A research team has developed a machine-learning algorithm capable of identifying up to 94% of fraudulent academic papers, which is almost twice as effective as typical data-mining methods.
With tools like ChatGPT and other generative AI capable of creating scientific articles that may appear legitimate—especially to those not deeply entrenched in specific research areas—how can we best discern the authentic from the phony?
Ahmed Abdeen Hamed, a visiting research fellow at Binghamton University, State University of New York, has designed an algorithm termed xFakeSci that can effectively spot up to 94% of fake articles, significantly outperforming standard data-mining techniques.
“My primary focus is biomedical informatics, but given my involvement with medical publications, clinical trials, online materials, and social media analysis, I constantly worry about the credibility of the information being disseminated,” said Hamed, who is affiliated with Luis M. Rocha’s Complex Adaptive Systems and Computational Intelligence Lab at George J. Klir Professor of Systems Science. “Biomedical articles were especially affected during the global pandemic, as some individuals shared misleading research.”
In a recent study featured in the journal Scientific Reports, Hamed and his co-author Xindong Wu, a professor at Hefei University of Technology in China, generated 50 fictitious articles for each of three prominent medical subjects—Alzheimer’s, cancer, and depression—and compared these with an equal number of genuine articles on those topics.

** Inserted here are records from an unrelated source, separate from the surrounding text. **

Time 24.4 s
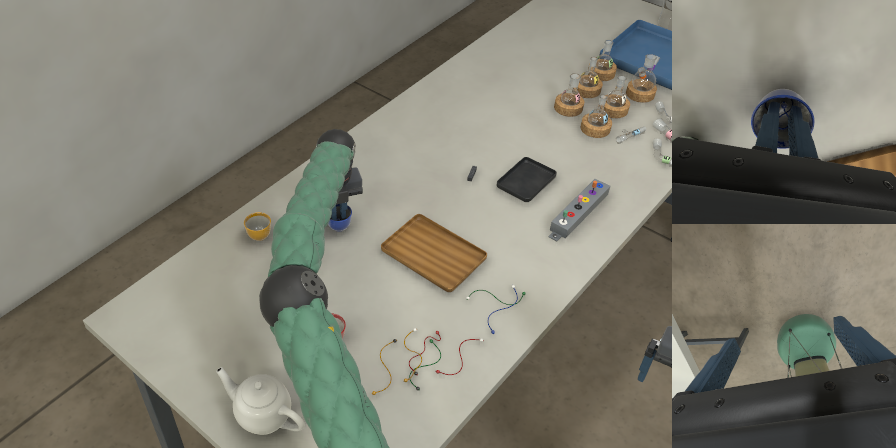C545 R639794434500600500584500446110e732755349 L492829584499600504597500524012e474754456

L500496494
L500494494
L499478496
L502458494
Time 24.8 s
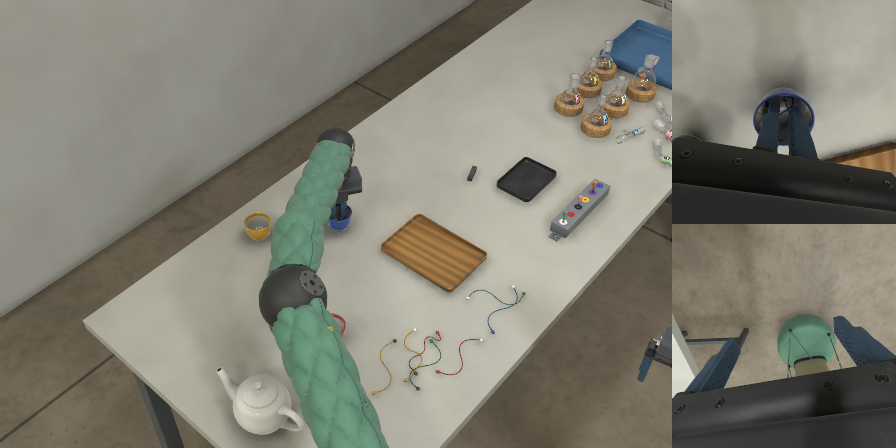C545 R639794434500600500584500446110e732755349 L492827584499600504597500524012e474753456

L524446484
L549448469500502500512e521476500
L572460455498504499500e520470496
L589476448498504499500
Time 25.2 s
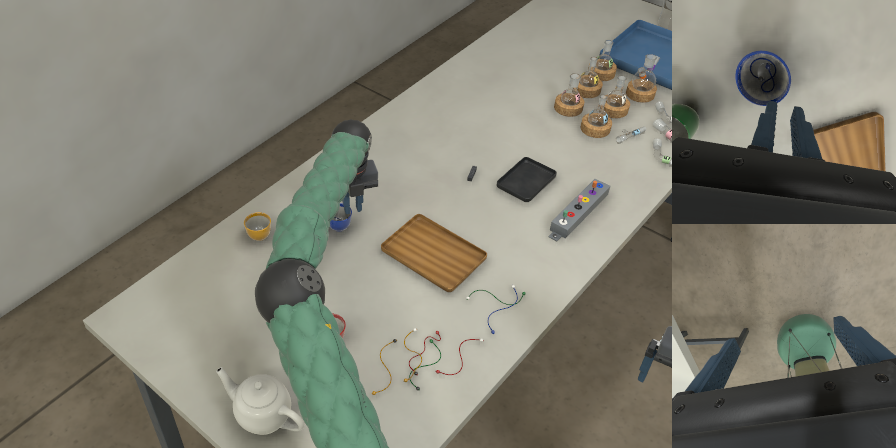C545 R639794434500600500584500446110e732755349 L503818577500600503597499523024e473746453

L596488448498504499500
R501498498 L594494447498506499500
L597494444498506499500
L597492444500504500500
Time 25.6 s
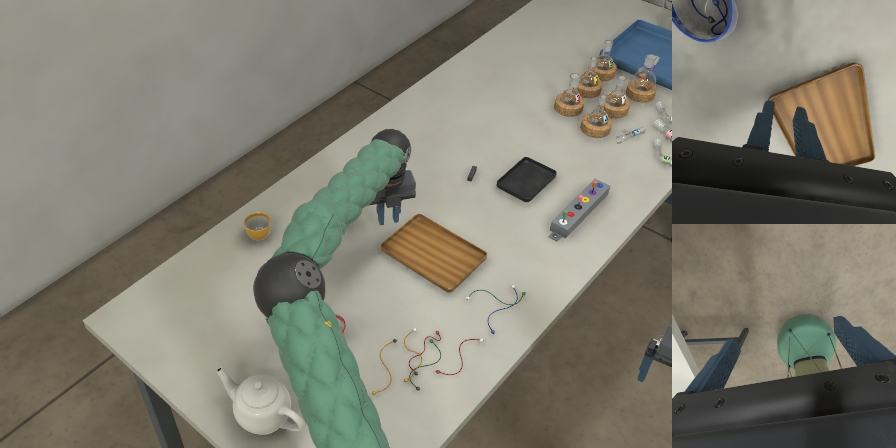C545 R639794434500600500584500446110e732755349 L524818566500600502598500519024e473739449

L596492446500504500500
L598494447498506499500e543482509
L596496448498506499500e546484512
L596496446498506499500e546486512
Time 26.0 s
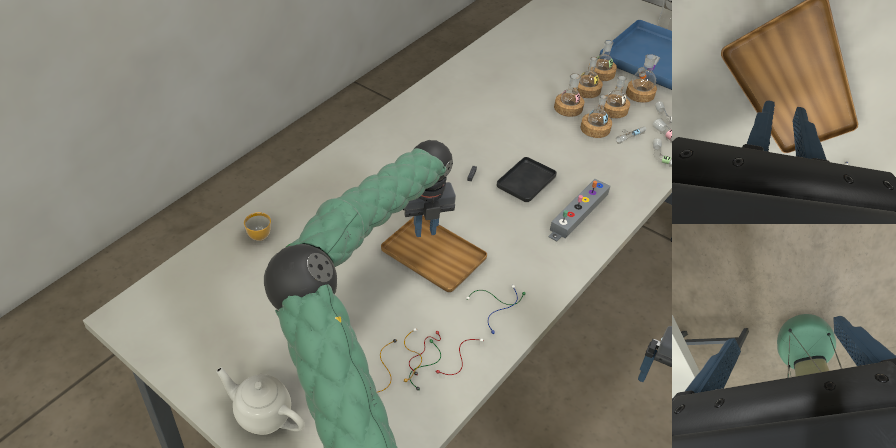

When requesting AI-generated papers from ChatGPT, Hamed stated, “I aimed to use the exact keywords that I utilized to gather literature from the [National Institutes of Health’s] PubMed database, ensuring a consistent basis for comparison. I suspected there might be identifiable patterns between the fictitious and authentic articles, though I was initially unsure what those patterns might be.”
After some trials, he programmed xFakeSci to examine two key characteristics of the writing. The first feature involves the presence of bigrams—pairs of words that frequently occur together, such as “climate change,” “clinical trials,” or “biomedical literature.” The second feature explores how these bigrams relate to other words and concepts within the text.
“One of the most noticeable findings was that the number of bigrams in the fake articles was quite limited, whereas the real papers were rich with bigrams,” Hamed noted. “Additionally, while the fake articles contained fewer bigrams, those they had were highly interconnected with other content.”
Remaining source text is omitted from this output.